Provisions in the B.C. Wills, Estates, and Succession Act give judges the authority to alter wills that do not adequately account for the maintenance and support of the testator’s spouse or children, and redistribute assets as the judge deems “adequate, just and equitable in the circumstances.”

In recent years, several independent adult children have succeeded in making claims against estates despite being disinherited by their parents. But the outcome would have been different had the assets been held in joint partner trusts, Bezaire said.

“Property in a joint partner trust doesn’t fall under estate administration, so it’s not subject to will variation,” she explained.

Bezaire added that, nationwide, joint partner trusts can be an effective alternative to another estate planning document: the power of attorney.

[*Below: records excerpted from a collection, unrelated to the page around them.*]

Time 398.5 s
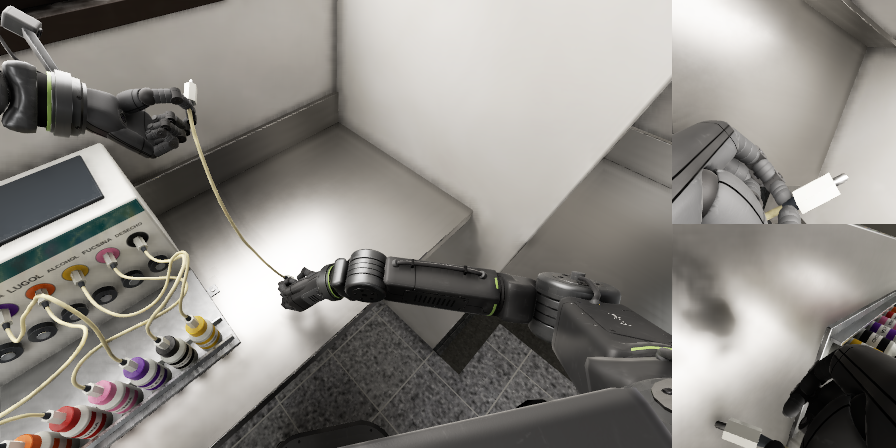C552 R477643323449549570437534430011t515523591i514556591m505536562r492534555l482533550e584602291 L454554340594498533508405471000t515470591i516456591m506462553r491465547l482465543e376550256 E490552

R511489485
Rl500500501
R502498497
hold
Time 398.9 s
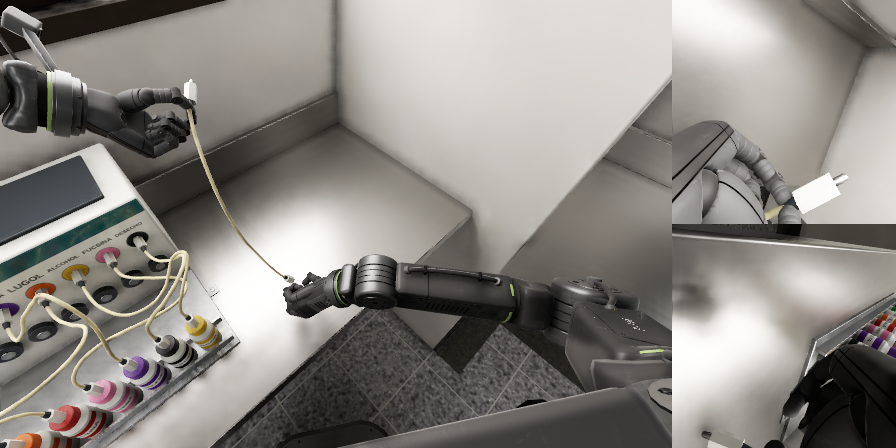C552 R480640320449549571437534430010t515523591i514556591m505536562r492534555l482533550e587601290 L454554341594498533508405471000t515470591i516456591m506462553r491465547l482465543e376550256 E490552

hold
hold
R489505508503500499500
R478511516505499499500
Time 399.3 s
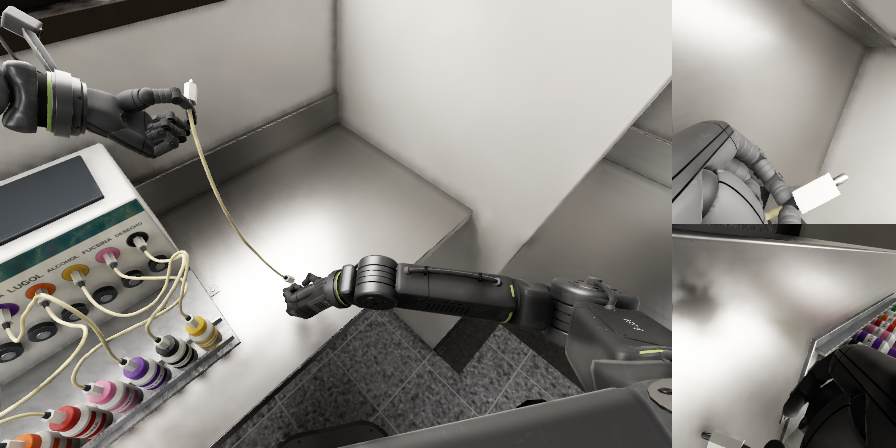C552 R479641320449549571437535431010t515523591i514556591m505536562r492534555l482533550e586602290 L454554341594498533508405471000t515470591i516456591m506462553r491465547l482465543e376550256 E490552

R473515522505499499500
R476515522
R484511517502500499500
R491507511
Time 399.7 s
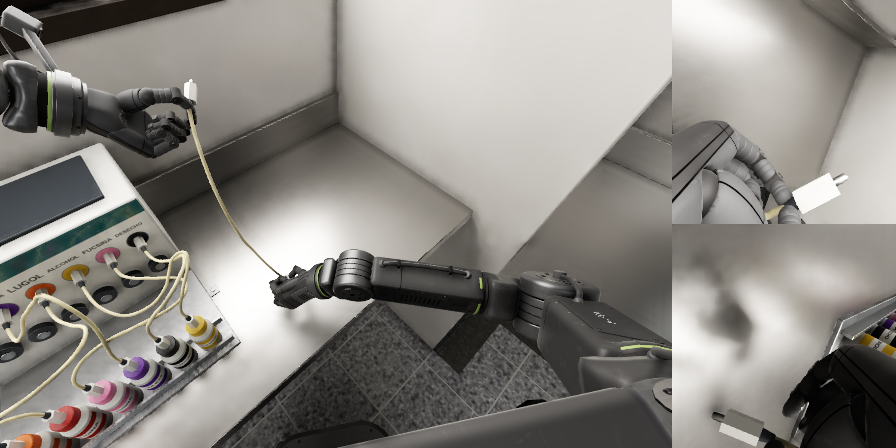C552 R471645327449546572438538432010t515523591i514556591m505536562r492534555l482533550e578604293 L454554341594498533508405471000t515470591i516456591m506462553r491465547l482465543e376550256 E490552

For incapacity issues in particular, she said, trusts are better suited to the nuances of a person’s shifting mental competency in later life.

Settlors can act as their own trustee, but many appoint someone else to perform the duties or add a substitute trustee using the trust agreement itself to detail the precise circumstances in which the alternate can take over.

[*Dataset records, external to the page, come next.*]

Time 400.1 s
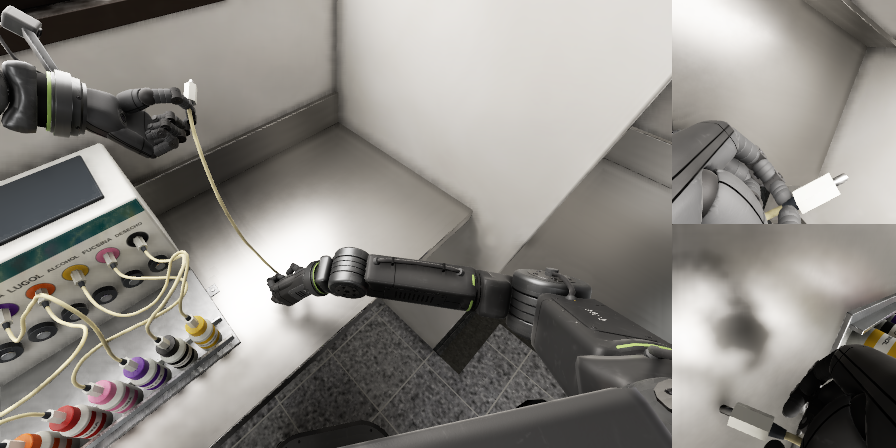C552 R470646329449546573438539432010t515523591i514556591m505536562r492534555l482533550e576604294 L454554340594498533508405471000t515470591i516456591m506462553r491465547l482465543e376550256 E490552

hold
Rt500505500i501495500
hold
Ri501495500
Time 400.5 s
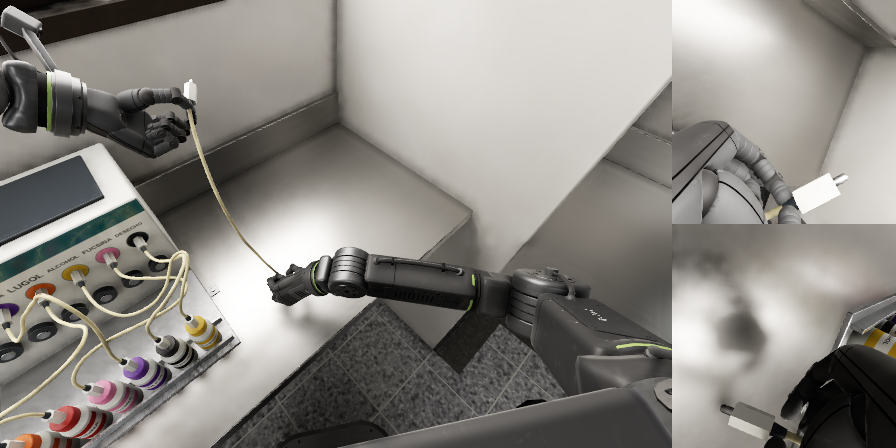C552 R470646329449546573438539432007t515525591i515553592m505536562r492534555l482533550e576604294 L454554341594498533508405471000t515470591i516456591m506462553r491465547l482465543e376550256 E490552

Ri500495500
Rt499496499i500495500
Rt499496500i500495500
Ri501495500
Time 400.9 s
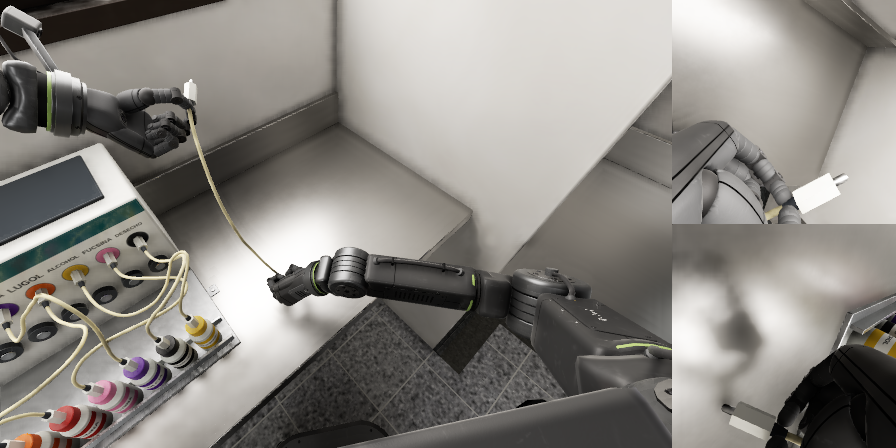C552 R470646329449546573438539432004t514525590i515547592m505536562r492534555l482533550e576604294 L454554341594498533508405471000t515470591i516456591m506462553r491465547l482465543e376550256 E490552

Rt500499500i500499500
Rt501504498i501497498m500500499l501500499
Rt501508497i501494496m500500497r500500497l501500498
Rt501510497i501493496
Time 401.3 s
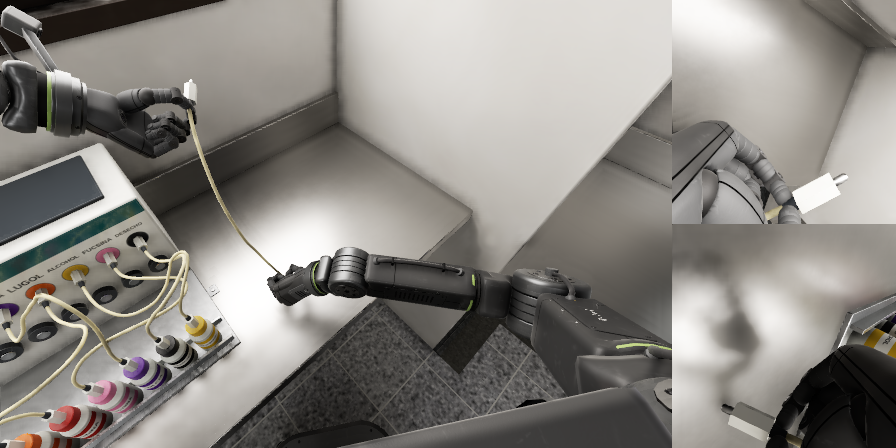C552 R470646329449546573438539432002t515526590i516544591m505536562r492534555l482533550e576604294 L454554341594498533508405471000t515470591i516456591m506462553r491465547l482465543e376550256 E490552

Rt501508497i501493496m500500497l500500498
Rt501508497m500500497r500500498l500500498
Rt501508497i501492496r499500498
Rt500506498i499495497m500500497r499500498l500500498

“Everything is crystal clear as to who’s in control, and when,” Bezaire said.

On the downside, Weigl said, joint partner trusts may not be suitable for U.S. citizens living in Canada. There is a risk of double taxation involving the engagement of U.S. estate tax laws, which do not distinguish between property of the deceased’s trust and their estate.

“There are situations where a joint partner trust doesn’t make as much sense, so you have to do a cost/benefit analysis to make sure it is appropriate in your case,” Weigl said.

O’Sullivan agreed. Because of the legal and other professional fees involved, she said, such trusts tend to be suitable only for those who own property of significant value.

“If you have less than $2 million in assets, you have to ask whether it’s worth setting up this extra trust if your only concern is saving probate fees,” she said, noting that such fees for an estate of that size in Ontario would be around $30,000. “It might cost you $10,000 to $15,000 just to set the trust up, and there are other ways to save on probate.”

The younger a client, the more weight they need to give to the ongoing expenses associated with the administration and management of a joint partner trust — including annual tax returns and professional advice on transactions, Weigl said: “If you’re looking at a longer life expectancy and smaller probate tax savings, then you have to start weighing whether it makes sense.”